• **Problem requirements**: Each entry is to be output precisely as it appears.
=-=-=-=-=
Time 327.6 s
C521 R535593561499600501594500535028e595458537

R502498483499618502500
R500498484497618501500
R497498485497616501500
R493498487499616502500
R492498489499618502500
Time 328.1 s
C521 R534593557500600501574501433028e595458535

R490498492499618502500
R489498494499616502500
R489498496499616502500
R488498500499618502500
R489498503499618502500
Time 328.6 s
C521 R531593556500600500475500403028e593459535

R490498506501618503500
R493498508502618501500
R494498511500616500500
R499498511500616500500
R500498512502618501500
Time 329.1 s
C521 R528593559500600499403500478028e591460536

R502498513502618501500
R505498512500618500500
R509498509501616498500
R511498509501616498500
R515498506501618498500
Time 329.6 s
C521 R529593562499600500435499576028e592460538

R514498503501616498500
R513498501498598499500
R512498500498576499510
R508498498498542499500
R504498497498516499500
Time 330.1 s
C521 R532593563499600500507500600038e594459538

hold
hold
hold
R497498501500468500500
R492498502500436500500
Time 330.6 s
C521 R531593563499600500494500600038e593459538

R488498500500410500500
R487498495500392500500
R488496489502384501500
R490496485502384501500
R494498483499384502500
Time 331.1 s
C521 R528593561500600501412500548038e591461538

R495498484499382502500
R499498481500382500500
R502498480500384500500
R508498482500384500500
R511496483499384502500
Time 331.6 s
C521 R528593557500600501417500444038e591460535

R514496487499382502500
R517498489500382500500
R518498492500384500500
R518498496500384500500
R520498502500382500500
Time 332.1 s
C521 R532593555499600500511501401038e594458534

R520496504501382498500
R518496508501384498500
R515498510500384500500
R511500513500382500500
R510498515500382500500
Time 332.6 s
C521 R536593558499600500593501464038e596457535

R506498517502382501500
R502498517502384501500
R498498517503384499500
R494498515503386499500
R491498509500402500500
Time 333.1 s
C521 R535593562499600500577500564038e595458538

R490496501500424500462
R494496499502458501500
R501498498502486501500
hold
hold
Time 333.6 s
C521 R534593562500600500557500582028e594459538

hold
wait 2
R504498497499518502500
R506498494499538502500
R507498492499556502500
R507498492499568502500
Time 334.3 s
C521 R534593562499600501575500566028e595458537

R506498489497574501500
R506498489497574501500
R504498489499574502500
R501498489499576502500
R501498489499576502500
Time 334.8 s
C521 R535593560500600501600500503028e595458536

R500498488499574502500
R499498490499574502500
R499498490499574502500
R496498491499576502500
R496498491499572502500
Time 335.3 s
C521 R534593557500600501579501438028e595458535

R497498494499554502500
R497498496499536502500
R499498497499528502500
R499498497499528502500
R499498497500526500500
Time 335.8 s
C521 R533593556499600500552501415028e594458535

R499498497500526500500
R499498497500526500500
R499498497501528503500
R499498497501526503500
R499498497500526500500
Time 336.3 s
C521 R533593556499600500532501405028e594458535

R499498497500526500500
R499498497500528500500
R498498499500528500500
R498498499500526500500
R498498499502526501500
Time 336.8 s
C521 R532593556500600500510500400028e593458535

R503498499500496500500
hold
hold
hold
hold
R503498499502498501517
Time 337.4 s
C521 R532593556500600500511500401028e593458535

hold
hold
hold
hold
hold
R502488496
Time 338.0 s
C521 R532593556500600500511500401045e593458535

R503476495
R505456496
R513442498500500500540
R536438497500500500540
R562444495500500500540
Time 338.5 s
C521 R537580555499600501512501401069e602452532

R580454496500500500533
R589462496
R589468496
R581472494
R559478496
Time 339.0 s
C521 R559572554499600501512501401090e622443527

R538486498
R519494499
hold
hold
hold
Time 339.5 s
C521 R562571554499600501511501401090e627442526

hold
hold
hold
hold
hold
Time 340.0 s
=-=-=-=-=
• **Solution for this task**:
Time 327.6 s
C521 R535593561499600501594500535028e595458537

R502498483499618502500
R500498484497618501500
R497498485497616501500
R493498487499616502500
R492498489499618502500
Time 328.1 s
C521 R534593557500600501574501433028e595458535

R490498492499618502500
R489498494499616502500
R489498496499616502500
R488498500499618502500
R489498503499618502500
Time 328.6 s
C521 R531593556500600500475500403028e593459535

R490498506501618503500
R493498508502618501500
R494498511500616500500
R499498511500616500500
R500498512502618501500
Time 329.1 s
C521 R528593559500600499403500478028e591460536

R502498513502618501500
R505498512500618500500
R509498509501616498500
R511498509501616498500
R515498506501618498500
Time 329.6 s
C521 R529593562499600500435499576028e592460538

R514498503501616498500
R513498501498598499500
R512498500498576499510
R508498498498542499500
R504498497498516499500
Time 330.1 s
C521 R532593563499600500507500600038e594459538

hold
hold
hold
R497498501500468500500
R492498502500436500500
Time 330.6 s
C521 R531593563499600500494500600038e593459538

R488498500500410500500
R487498495500392500500
R488496489502384501500
R490496485502384501500
R494498483499384502500
Time 331.1 s
C521 R528593561500600501412500548038e591461538

R495498484499382502500
R499498481500382500500
R502498480500384500500
R508498482500384500500
R511496483499384502500
Time 331.6 s
C521 R528593557500600501417500444038e591460535

R514496487499382502500
R517498489500382500500
R518498492500384500500
R518498496500384500500
R520498502500382500500
Time 332.1 s
C521 R532593555499600500511501401038e594458534

R520496504501382498500
R518496508501384498500
R515498510500384500500
R511500513500382500500
R510498515500382500500
Time 332.6 s
C521 R536593558499600500593501464038e596457535

R506498517502382501500
R502498517502384501500
R498498517503384499500
R494498515503386499500
R491498509500402500500
Time 333.1 s
C521 R535593562499600500577500564038e595458538

R490496501500424500462
R494496499502458501500
R501498498502486501500
hold
hold
Time 333.6 s
C521 R534593562500600500557500582028e594459538

hold
wait 2
R504498497499518502500
R506498494499538502500
R507498492499556502500
R507498492499568502500
Time 334.3 s
C521 R534593562499600501575500566028e595458537

R506498489497574501500
R506498489497574501500
R504498489499574502500
R501498489499576502500
R501498489499576502500
Time 334.8 s
C521 R535593560500600501600500503028e595458536

R500498488499574502500
R499498490499574502500
R499498490499574502500
R496498491499576502500
R496498491499572502500
Time 335.3 s
C521 R534593557500600501579501438028e595458535

R497498494499554502500
R497498496499536502500
R499498497499528502500
R499498497499528502500
R499498497500526500500
Time 335.8 s
C521 R533593556499600500552501415028e594458535

R499498497500526500500
R499498497500526500500
R499498497501528503500
R499498497501526503500
R499498497500526500500
Time 336.3 s
C521 R533593556499600500532501405028e594458535

R499498497500526500500
R499498497500528500500
R498498499500528500500
R498498499500526500500
R498498499502526501500
Time 336.8 s
C521 R532593556500600500510500400028e593458535

R503498499500496500500
hold
hold
hold
hold
R503498499502498501517
Time 337.4 s
C521 R532593556500600500511500401028e593458535

hold
hold
hold
hold
hold
R502488496
Time 338.0 s
C521 R532593556500600500511500401045e593458535

R503476495
R505456496
R513442498500500500540
R536438497500500500540
R562444495500500500540
Time 338.5 s
C521 R537580555499600501512501401069e602452532

R580454496500500500533
R589462496
R589468496
R581472494
R559478496
Time 339.0 s
C521 R559572554499600501512501401090e622443527

R538486498
R519494499
hold
hold
hold
Time 339.5 s
C521 R562571554499600501511501401090e627442526

hold
hold
hold
hold
hold
Time 340.0 s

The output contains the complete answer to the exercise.